The recently concluded process to design the new “loss-and-damage fund” highlighted known rifts between developed and developing country parties on finance provision.
One such rift is the lingering question of who should provide climate finance to help developing countries decarbonise their economies and protect themselves from climate hazards.
Traditionally, only a small set of high-income nations have been obliged to provide this finance under the UN system.
Some parties, including the US and the EU, have argued that this list should expand to include relatively wealthy emerging economies, such as China and the Gulf states.
As our analysis demonstrates, many of these nations already provide substantial sums of money that could potentially be described as “climate finance”.
In fact, large nations, such as India, Brazil and Saudi Arabia contribute to more climate-related finance via multilateral development banks (MDBs) than many countries in the global north.
Meanwhile, China could rival the largest developed-country donors even on direct climate funding for developing countries.
Different responsibilities
Current responsibility for climate finance under the UN climate regime lies with Annex II countries – meaning the high-income nations that were members of the Organisation for Economic Co-operation and Development (OECD) when the UN Framework Convention on Climate Change (UNFCCC) was signed in 1992.
These nations – including western Europe, the EU, US, Canada, Australia, New Zealand and Japan – bear the obligation to provide a minimum of $100bn in climate finance annually to developing countries by 2020 – and up to 2025. (Developed countries failed to reach the 2020 target.)
Developing countries do not have such a responsibility, but they are “encouraged” to contribute voluntary climate finance under the Paris Agreement.
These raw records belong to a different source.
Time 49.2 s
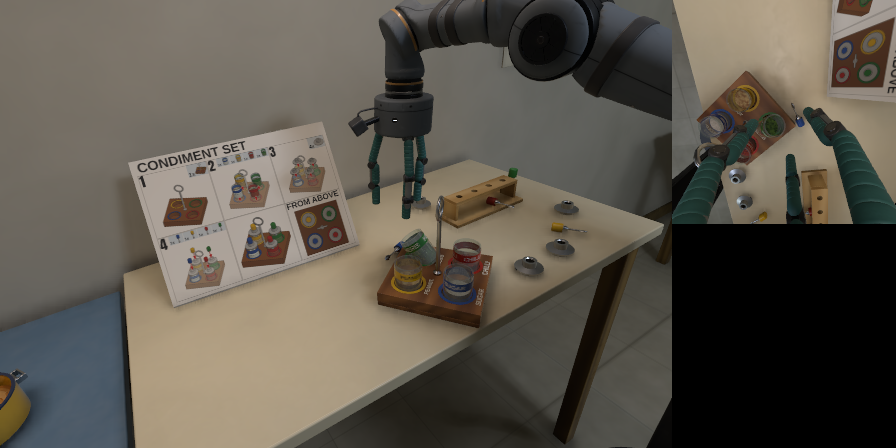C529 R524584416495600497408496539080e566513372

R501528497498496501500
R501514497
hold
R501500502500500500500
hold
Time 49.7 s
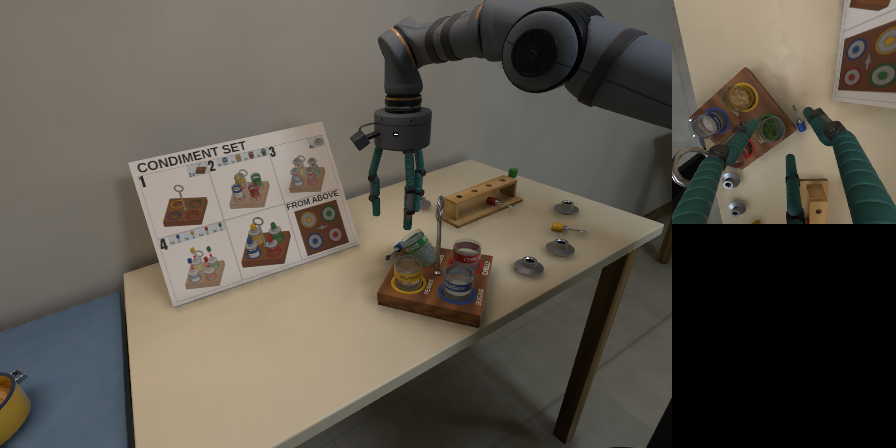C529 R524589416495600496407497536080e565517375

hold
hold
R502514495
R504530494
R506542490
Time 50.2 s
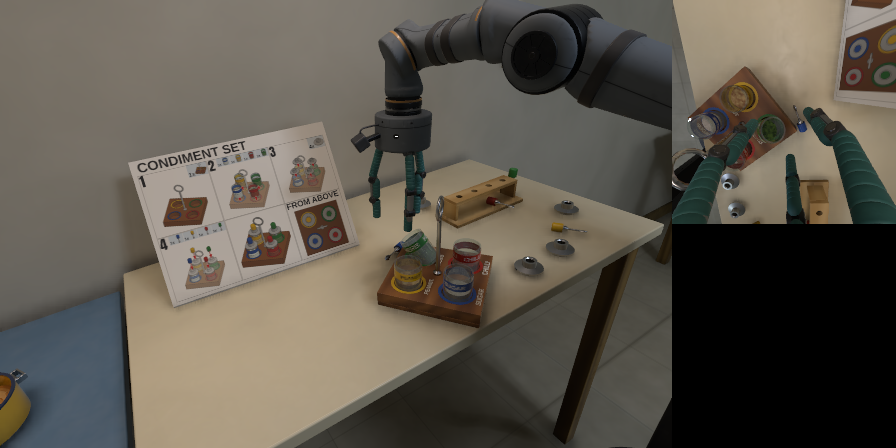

This voluntary contribution aims to reflect the collective global effort required to combat climate change.
Yet, the heart of the ongoing political disputes lies in the nebulous categorisation of “developed” and “developing” introduced in the Paris Agreement in 2015.
This arrangement was viewed as a necessary compromise to replace the rigid and outdated lists agreed in 1992, which entrusted such financially divergent nations as Qatar and Malawi with the same climate responsibilities.
In theory, it opened the door for countries to self-differentiate their responsibilities and capabilities to reflect their evolving economic weight and influence in the world. To date, no developing country has made use of this possibility and formally pledged to provide climate finance.
As countries negotiate a new climate finance target for 2025 onwards to succeed the £100bn goal, developed countries would like to see the list of contributor countries formally expanded. There has been a similar effort to make countries such as China and Saudi Arabia contribute to the new loss-and-damage fund.
Top donors
Ongoing disputes about expanding the “donor base” for climate finance within the UNFCCC have overlooked the voluntary finance support that developing countries are already providing to other developing countries, in the spirit of solidarity.
Analyses from ODI and E3G have shed light on the magnitude of these contributions.
ODI’s research reveals that virtually all developing country parties are already providing “climate finance” through their contributions to multilateral institutions.
Large, middle-income countries, which are often called upon to assume climate-finance obligations, are already contributing “climate finance” for other developing countries through multilateral development banks (MDBs), such as the World Bank, and climate funds, such as the Green Climate Fund.
Accounting for these financial flows would place BRICS heavyweights – China, India, Brazil and Russia – among the top 20 providers globally.
Saudi Arabia, which alongside other relatively wealthy emerging economies has resisted efforts to broaden the climate finance donor pool, would also make the top 20. This can be seen in the chart below.

The bulk of these contributions are via MDBs. Countries pay into these banks for a range of reasons and their primary intention may not always be to provide climate finance to other developing countries.
However, they are still relevant, especially given that developed countries such as the US rely heavily on such MDB contributions when reporting their own climate finance.
Additionally, Brazil, China, India, Indonesia, Mexico and South Korea have also made specific contributions to multilateral climate funds, which are clearly intended to be used for climate action by developing countries.
Bilateral flows
Crucially, these multilateral figures are likely to be a significant underestimate of the total climate-related finance provided by developing countries.
This is because they do not account for bilateral – or country-to-country – finance flows to other developing countries, such as those distributed via China’s South-South Cooperation Assistance Fund or the Belt and Road Initiative.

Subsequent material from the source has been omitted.